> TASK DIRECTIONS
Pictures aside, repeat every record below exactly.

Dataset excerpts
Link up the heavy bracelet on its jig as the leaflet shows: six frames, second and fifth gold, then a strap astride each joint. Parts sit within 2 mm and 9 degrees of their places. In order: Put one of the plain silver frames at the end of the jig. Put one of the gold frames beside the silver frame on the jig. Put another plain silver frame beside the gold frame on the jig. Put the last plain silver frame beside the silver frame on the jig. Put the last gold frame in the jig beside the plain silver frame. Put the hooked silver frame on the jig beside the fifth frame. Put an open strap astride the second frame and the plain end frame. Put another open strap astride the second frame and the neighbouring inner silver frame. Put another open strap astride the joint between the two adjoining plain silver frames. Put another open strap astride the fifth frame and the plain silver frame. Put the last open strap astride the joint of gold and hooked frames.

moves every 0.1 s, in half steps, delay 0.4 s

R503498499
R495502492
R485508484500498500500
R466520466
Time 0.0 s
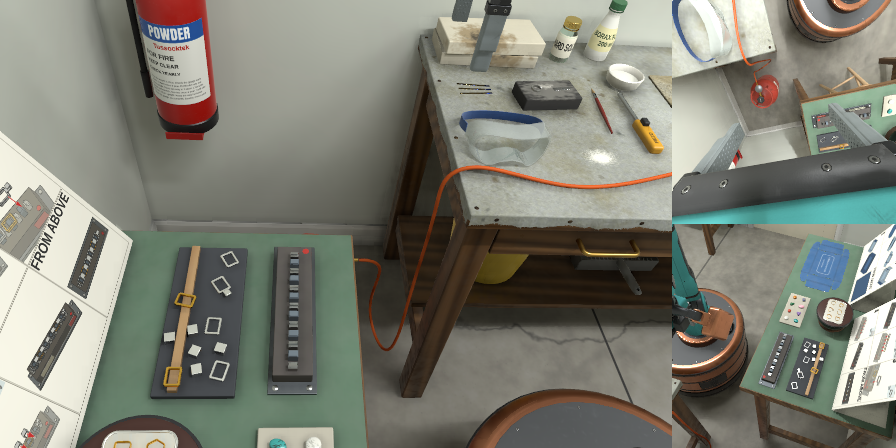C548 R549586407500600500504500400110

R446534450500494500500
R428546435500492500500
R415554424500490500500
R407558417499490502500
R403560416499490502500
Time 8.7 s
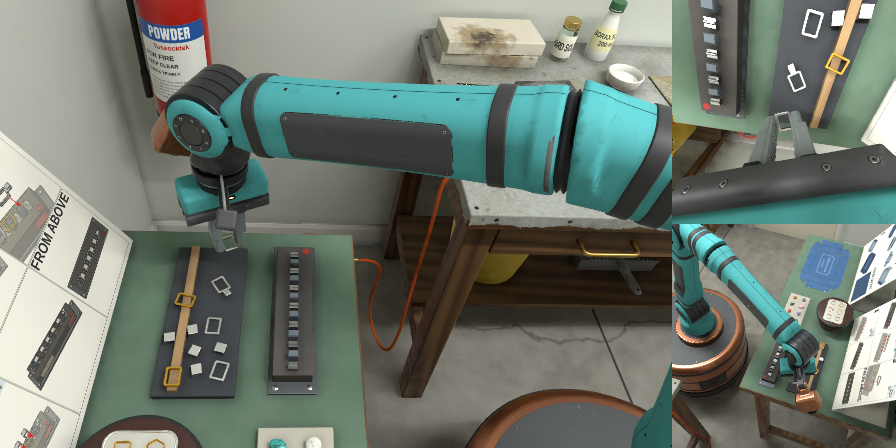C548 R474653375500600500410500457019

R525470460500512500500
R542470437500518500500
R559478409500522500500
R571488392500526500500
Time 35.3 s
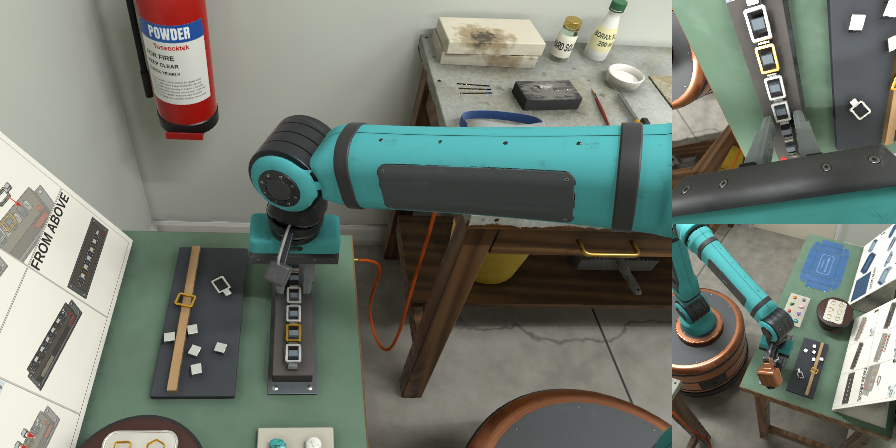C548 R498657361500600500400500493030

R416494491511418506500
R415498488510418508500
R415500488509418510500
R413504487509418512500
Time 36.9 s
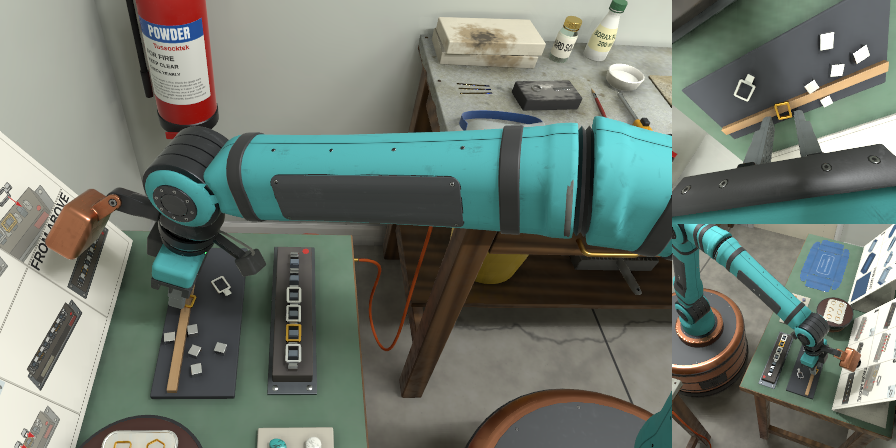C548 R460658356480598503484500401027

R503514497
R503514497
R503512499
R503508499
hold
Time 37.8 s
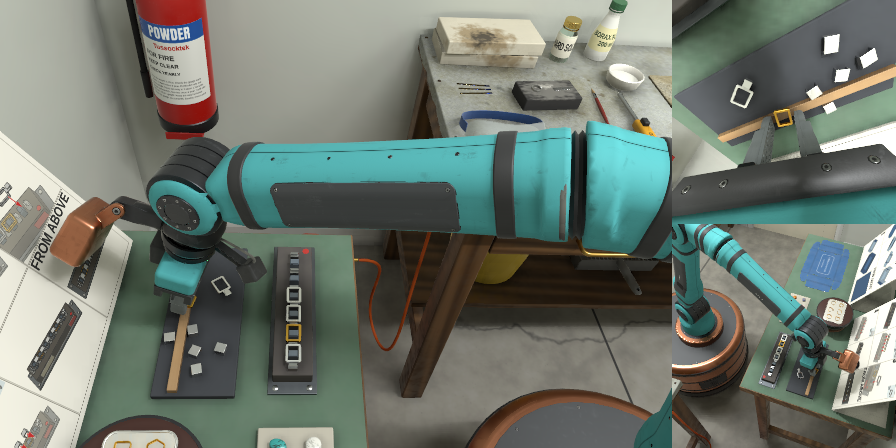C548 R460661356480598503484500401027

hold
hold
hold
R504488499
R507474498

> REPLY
Link up the heavy bracelet on its jig as the leaflet shows: six frames, second and fifth gold, then a strap astride each joint. Parts sit within 2 mm and 9 degrees of their places. In order: Put one of the plain silver frames at the end of the jig. Put one of the gold frames beside the silver frame on the jig. Put another plain silver frame beside the gold frame on the jig. Put the last plain silver frame beside the silver frame on the jig. Put the last gold frame in the jig beside the plain silver frame. Put the hooked silver frame on the jig beside the fifth frame. Put an open strap astride the second frame and the plain end frame. Put another open strap astride the second frame and the neighbouring inner silver frame. Put another open strap astride the joint between the two adjoining plain silver frames. Put another open strap astride the fifth frame and the plain silver frame. Put the last open strap astride the joint of gold and hooked frames.

moves every 0.1 s, in half steps, delay 0.4 s

R503498499
R495502492
R485508484500498500500
R466520466
Time 0.0 s
C548 R549586407500600500504500400110

R446534450500494500500
R428546435500492500500
R415554424500490500500
R407558417499490502500
R403560416499490502500
Time 8.7 s
C548 R474653375500600500410500457019

R525470460500512500500
R542470437500518500500
R559478409500522500500
R571488392500526500500
Time 35.3 s
C548 R498657361500600500400500493030

R416494491511418506500
R415498488510418508500
R415500488509418510500
R413504487509418512500
Time 36.9 s
C548 R460658356480598503484500401027

R503514497
R503514497
R503512499
R503508499
hold
Time 37.8 s
C548 R460661356480598503484500401027

hold
hold
hold
R504488499
R507474498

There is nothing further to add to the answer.